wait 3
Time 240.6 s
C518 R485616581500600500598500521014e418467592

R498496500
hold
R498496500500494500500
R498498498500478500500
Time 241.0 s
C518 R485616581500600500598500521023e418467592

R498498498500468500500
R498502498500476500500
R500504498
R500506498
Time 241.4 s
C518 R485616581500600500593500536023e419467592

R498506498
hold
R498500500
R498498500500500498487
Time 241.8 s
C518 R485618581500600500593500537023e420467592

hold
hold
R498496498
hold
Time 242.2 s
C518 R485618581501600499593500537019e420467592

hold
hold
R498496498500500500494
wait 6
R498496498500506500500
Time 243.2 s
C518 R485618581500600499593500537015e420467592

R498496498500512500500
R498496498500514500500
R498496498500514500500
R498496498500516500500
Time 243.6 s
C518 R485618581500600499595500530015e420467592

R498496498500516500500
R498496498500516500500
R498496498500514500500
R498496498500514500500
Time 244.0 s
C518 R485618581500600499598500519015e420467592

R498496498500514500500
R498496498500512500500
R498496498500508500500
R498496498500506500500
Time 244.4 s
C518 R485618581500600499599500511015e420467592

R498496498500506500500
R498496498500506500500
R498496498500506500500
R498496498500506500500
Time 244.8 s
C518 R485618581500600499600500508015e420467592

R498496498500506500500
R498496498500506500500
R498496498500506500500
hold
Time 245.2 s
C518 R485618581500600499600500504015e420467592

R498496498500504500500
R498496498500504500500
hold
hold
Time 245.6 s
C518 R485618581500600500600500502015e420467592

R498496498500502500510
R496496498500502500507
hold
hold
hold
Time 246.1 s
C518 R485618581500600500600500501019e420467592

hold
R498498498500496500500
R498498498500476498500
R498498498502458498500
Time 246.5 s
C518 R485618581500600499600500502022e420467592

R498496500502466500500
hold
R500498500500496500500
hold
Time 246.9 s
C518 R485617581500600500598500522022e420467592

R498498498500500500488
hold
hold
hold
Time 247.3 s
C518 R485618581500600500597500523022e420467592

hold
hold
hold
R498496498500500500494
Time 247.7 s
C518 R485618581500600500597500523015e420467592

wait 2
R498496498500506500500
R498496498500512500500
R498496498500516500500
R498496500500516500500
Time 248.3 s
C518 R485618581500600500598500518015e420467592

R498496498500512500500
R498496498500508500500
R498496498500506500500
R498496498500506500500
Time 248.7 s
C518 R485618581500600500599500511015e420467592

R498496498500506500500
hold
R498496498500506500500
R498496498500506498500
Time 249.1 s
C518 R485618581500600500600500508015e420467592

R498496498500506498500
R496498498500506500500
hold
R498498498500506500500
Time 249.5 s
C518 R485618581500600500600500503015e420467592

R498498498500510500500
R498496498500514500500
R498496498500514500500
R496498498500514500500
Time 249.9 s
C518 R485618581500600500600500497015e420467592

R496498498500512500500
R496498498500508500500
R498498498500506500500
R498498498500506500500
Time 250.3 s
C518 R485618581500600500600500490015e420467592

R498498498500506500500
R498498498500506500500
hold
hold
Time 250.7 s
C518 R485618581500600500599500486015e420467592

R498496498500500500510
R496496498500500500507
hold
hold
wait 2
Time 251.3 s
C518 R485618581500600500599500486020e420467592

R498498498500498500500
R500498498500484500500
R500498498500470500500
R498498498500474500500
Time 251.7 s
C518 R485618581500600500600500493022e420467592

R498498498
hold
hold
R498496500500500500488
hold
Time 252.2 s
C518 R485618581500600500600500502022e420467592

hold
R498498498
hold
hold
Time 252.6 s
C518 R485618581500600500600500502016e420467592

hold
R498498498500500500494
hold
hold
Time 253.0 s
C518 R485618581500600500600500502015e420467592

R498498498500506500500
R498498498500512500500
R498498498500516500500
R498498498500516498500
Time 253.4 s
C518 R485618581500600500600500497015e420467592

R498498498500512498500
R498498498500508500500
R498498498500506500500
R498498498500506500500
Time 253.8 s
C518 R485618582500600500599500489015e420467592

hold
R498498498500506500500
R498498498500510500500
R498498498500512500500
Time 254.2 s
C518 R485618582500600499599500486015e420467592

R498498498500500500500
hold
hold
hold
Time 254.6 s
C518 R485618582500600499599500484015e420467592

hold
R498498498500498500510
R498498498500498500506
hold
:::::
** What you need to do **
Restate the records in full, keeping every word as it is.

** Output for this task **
wait 3
Time 240.6 s
C518 R485616581500600500598500521014e418467592

R498496500
hold
R498496500500494500500
R498498498500478500500
Time 241.0 s
C518 R485616581500600500598500521023e418467592

R498498498500468500500
R498502498500476500500
R500504498
R500506498
Time 241.4 s
C518 R485616581500600500593500536023e419467592

R498506498
hold
R498500500
R498498500500500498487
Time 241.8 s
C518 R485618581500600500593500537023e420467592

hold
hold
R498496498
hold
Time 242.2 s
C518 R485618581501600499593500537019e420467592

hold
hold
R498496498500500500494
wait 6
R498496498500506500500
Time 243.2 s
C518 R485618581500600499593500537015e420467592

R498496498500512500500
R498496498500514500500
R498496498500514500500
R498496498500516500500
Time 243.6 s
C518 R485618581500600499595500530015e420467592

R498496498500516500500
R498496498500516500500
R498496498500514500500
R498496498500514500500
Time 244.0 s
C518 R485618581500600499598500519015e420467592

R498496498500514500500
R498496498500512500500
R498496498500508500500
R498496498500506500500
Time 244.4 s
C518 R485618581500600499599500511015e420467592

R498496498500506500500
R498496498500506500500
R498496498500506500500
R498496498500506500500
Time 244.8 s
C518 R485618581500600499600500508015e420467592

R498496498500506500500
R498496498500506500500
R498496498500506500500
hold
Time 245.2 s
C518 R485618581500600499600500504015e420467592

R498496498500504500500
R498496498500504500500
hold
hold
Time 245.6 s
C518 R485618581500600500600500502015e420467592

R498496498500502500510
R496496498500502500507
hold
hold
hold
Time 246.1 s
C518 R485618581500600500600500501019e420467592

hold
R498498498500496500500
R498498498500476498500
R498498498502458498500
Time 246.5 s
C518 R485618581500600499600500502022e420467592

R498496500502466500500
hold
R500498500500496500500
hold
Time 246.9 s
C518 R485617581500600500598500522022e420467592

R498498498500500500488
hold
hold
hold
Time 247.3 s
C518 R485618581500600500597500523022e420467592

hold
hold
hold
R498496498500500500494
Time 247.7 s
C518 R485618581500600500597500523015e420467592

wait 2
R498496498500506500500
R498496498500512500500
R498496498500516500500
R498496500500516500500
Time 248.3 s
C518 R485618581500600500598500518015e420467592

R498496498500512500500
R498496498500508500500
R498496498500506500500
R498496498500506500500
Time 248.7 s
C518 R485618581500600500599500511015e420467592

R498496498500506500500
hold
R498496498500506500500
R498496498500506498500
Time 249.1 s
C518 R485618581500600500600500508015e420467592

R498496498500506498500
R496498498500506500500
hold
R498498498500506500500
Time 249.5 s
C518 R485618581500600500600500503015e420467592

R498498498500510500500
R498496498500514500500
R498496498500514500500
R496498498500514500500
Time 249.9 s
C518 R485618581500600500600500497015e420467592

R496498498500512500500
R496498498500508500500
R498498498500506500500
R498498498500506500500
Time 250.3 s
C518 R485618581500600500600500490015e420467592

R498498498500506500500
R498498498500506500500
hold
hold
Time 250.7 s
C518 R485618581500600500599500486015e420467592

R498496498500500500510
R496496498500500500507
hold
hold
wait 2
Time 251.3 s
C518 R485618581500600500599500486020e420467592

R498498498500498500500
R500498498500484500500
R500498498500470500500
R498498498500474500500
Time 251.7 s
C518 R485618581500600500600500493022e420467592

R498498498
hold
hold
R498496500500500500488
hold
Time 252.2 s
C518 R485618581500600500600500502022e420467592

hold
R498498498
hold
hold
Time 252.6 s
C518 R485618581500600500600500502016e420467592

hold
R498498498500500500494
hold
hold
Time 253.0 s
C518 R485618581500600500600500502015e420467592

R498498498500506500500
R498498498500512500500
R498498498500516500500
R498498498500516498500
Time 253.4 s
C518 R485618581500600500600500497015e420467592

R498498498500512498500
R498498498500508500500
R498498498500506500500
R498498498500506500500
Time 253.8 s
C518 R485618582500600500599500489015e420467592

hold
R498498498500506500500
R498498498500510500500
R498498498500512500500
Time 254.2 s
C518 R485618582500600499599500486015e420467592

R498498498500500500500
hold
hold
hold
Time 254.6 s
C518 R485618582500600499599500484015e420467592

hold
R498498498500498500510
R498498498500498500506
hold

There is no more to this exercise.